The researchers conducted a large-scale analysis of all cuckoo species and found that lineages that are most costly to their hosts in terms of resources and rearing time have adapted to be most similar to their host birds. Dr. Clare Holleley from CSIRO said: “This finding is significant in evolutionary biology and shows that co-evolution between interacting species increases biodiversity by driving speciation.”

Involving women is useful, scientists believe

In the field of gender diversity, much scientific research is stuck in the 1950s, with researchers primarily recruiting men as subjects for studies and surveys under the assumption that the findings apply equally to women. Now, researchers at Weill Cornell Medicine report the first evidence that astrocyte receptors in the brain create opposing effects on cognitive function between male and female clinical models, suggesting that astrocytes contribute to sex-specific brain mechanisms. Previous studies of astrocyte cognitive function only included males, leading to the widespread assumption that the mechanism was the same across genders.

Gender differences are known in many neurological disorders, including schizophrenia, stroke and dementia. Focusing on mGluR3, a glutamate receptor in astrocytes and a key altered gene in dementia, the research team selectively manipulated astrocytes in animal models to investigate the effects of mGluR3 on learning, memory, and cognitive and behavioral outcomes.

In women, increasing mGluR3 levels improved memory in older women, and decreasing them decreased memory in younger women. In men, reducing mGluR3 improved memory and increasing its levels had no effect. “Therapeutics that affect astrocytic receptors may induce sex-specific cognitive effects in part due to the divergent roles of astrocytes in men and women,” said Dr. Anna Orr.

Better pedagogy for LLMs

By training LLMs with a new modality that is similar to language training in the human brain, researchers at Hong Kong Polytechnic University have developed AI models that are more similar to humans. Current LLM training is designed around contextual word prediction. Instead, the researchers examined next-sentence prediction tasks, simulating discourse-level comprehension in the human brain to evaluate the coherence of a few sentences.

They trained two models, one with NSP enhancement and one without. They were also trained in standard word prediction. The researchers compared patterns from the models with fMRI data collected from people reading connected or disconnected sentences. The model with NSP training better matched human brain activity than the LLM without NSP training. The researchers hope to create new training modalities for LLMs that don’t rely solely on a huge corpus of text to achieve intelligent results.

Music, speech distinguish

People are able to distinguish the sounds of music from speech and concentrate closely on speech in an environment with music. An international team of researchers has mapped the process in a study that could improve therapeutic programs that use music to help people with aphasia regain the ability to speak.

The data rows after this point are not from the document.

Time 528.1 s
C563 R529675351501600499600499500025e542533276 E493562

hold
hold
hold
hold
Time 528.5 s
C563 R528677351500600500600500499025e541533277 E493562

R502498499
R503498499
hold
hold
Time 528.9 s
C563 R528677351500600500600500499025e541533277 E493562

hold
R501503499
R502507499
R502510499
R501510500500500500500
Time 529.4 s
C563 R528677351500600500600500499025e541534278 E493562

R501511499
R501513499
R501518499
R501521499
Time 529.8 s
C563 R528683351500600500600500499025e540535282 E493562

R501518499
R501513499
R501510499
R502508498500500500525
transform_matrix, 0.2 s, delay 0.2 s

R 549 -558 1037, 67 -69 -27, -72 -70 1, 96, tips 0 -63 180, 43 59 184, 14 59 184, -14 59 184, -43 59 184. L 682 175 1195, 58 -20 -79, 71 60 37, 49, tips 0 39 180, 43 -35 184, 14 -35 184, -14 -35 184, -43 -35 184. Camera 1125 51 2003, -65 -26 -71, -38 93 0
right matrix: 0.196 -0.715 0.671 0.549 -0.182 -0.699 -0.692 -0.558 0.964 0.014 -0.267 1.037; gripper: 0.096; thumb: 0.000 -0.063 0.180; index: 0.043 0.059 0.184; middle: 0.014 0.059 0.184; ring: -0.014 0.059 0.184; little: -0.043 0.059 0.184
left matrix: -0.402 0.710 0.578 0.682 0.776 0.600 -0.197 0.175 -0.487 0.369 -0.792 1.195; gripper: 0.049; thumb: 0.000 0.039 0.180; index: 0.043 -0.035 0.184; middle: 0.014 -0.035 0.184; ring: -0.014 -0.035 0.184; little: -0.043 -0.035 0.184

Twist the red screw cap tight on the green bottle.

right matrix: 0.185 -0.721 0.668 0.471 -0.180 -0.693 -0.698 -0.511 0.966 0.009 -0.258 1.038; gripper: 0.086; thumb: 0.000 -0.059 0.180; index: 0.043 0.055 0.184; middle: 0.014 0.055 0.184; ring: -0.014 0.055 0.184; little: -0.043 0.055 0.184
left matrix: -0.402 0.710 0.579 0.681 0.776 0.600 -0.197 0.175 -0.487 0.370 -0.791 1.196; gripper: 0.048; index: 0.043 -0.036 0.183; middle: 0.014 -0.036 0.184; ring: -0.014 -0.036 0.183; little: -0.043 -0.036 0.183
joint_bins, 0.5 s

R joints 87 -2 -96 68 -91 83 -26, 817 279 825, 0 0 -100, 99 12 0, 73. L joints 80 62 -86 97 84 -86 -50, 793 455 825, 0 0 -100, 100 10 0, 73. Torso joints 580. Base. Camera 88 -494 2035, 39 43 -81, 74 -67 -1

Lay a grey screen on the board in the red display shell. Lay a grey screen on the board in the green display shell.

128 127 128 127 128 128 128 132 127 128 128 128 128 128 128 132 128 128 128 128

The researchers played sound clips to study participants, who were told they would hear noise-masked speech or music, and asked to distinguish them. As participants sorted hundreds of clips, the researchers tracked the extent to which speed and regularity affected their judgments.

According to the researchers, the brain uses simple acoustic parameters to distinguish speech from music. They found that slower, more stable sound samples with random noise sound more like music, while fast, irregular samples sound more like speech. Specifically, speech is two to three times faster than most music. Furthermore, the changes in volume (or amplitude modulation, if you want to impress a peer reviewer) are stable in music, while the volume of human speech changes frequently.